We are extremely grateful to all who volunteer as reviewers, you can express interest here. We request but do not require that (co-)first authors of submitted papers volunteer as reviewers.

Details:

The workshop is non-archival.
Authors will be notified of acceptance by September 19.
We do not accept submissions of work that has been accepted to an archival venue.
Submissions undergoing peer review (on August 22) are welcome, including works under review at the main NeurIPS conference.
All submissions must be made via OpenReview (link forthcoming).
- Note: If you do not have an institutional email, be aware that it can take up to 2 weeks to get an OpenReview account approved. Let us know if this prevents you from submitting.
Please use the NeurIPS 2025 LaTeX Template for all submissions (no need for a checklist).
Both short (max 4 page) and long (max 9 page) papers allow unlimited pages for references and appendices, but reviewers are not expected to read these.
Accepted papers will be allowed one additional page in the camera ready version, to integrate reviewer feedback.
Long works will be held to a higher standard of rigour and depth than short works.
Authors are encouraged but not required to attend the workshop in person
We welcome any work that furthers the field of mechanistic interpretability, even if in unconventional ways. In addition to standard empirical work, this includes:
- Rigorous negative results
- Rigorous replications of important results
- Open source software (e.g. TransformerLens, nnsight, pyvene, or Penzai) and tools (e.g. Neuronpedia or Docent)
- Models or datasets that may be of value to the community (e.g. Pythia, MultiBERTs or Gemma Scope)
- Educational materials (e.g. the ARENA materials)
- Distillations of key and poorly explained concepts (e.g. Ferrando et al)
- Position pieces that bring clarity to complex topics and debates (e.g. the ‘strong’ feature hypothesis could be wrong)

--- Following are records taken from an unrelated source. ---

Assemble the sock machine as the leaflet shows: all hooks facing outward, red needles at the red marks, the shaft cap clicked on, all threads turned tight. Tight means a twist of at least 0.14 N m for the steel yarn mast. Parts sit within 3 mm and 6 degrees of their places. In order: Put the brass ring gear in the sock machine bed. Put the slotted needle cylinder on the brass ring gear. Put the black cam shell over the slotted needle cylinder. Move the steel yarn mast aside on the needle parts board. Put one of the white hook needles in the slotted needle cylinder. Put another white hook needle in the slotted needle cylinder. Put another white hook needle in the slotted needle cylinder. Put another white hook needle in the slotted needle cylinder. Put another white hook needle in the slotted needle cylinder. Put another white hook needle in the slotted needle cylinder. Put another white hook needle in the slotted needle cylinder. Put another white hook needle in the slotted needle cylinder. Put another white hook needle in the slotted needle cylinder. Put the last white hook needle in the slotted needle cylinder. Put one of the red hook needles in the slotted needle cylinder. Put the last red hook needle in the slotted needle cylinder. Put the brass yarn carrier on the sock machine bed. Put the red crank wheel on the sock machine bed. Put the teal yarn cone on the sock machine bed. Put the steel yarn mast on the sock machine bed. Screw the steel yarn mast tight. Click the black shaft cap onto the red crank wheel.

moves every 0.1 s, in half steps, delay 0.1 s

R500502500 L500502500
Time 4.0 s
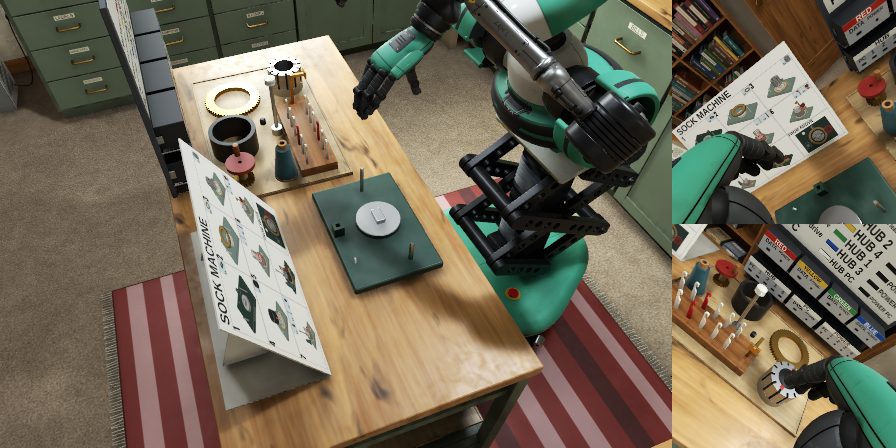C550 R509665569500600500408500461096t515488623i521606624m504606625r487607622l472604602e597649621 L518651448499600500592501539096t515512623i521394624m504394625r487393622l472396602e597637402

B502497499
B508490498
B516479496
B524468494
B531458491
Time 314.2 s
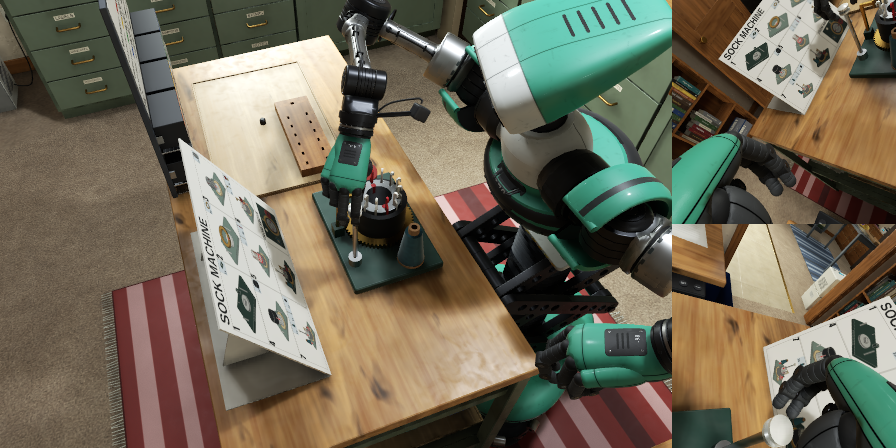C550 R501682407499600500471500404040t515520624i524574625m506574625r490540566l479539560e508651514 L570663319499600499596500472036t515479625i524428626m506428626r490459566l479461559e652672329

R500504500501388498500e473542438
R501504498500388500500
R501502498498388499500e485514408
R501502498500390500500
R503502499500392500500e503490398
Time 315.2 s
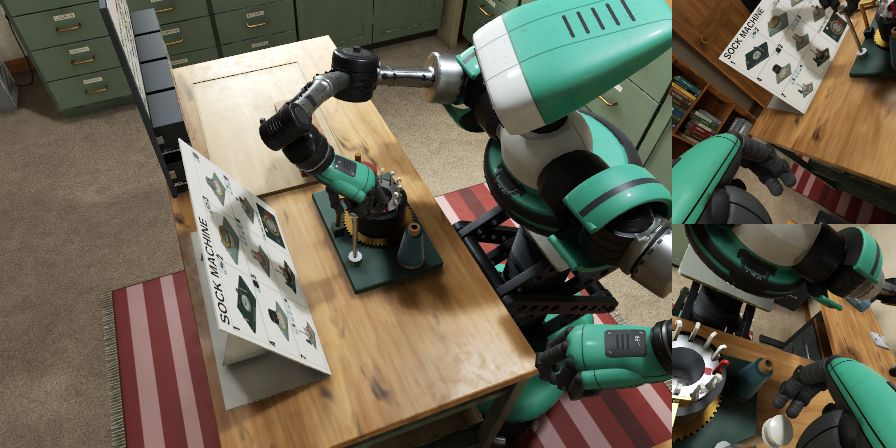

Strong empirical works will clearly articulate (i) specific falsifiable hypotheses, and how the evidence provided does and does not support them; or (ii) convincingly show clear practical benefits over well-implemented baselines.

Works that clearly document the strengths and weaknesses of their evidence, and what we can learn from this are welcomed, even if it weakens the narrative or conclusions remain inconclusive. Works that downplay or omit significant limitations will not be accepted.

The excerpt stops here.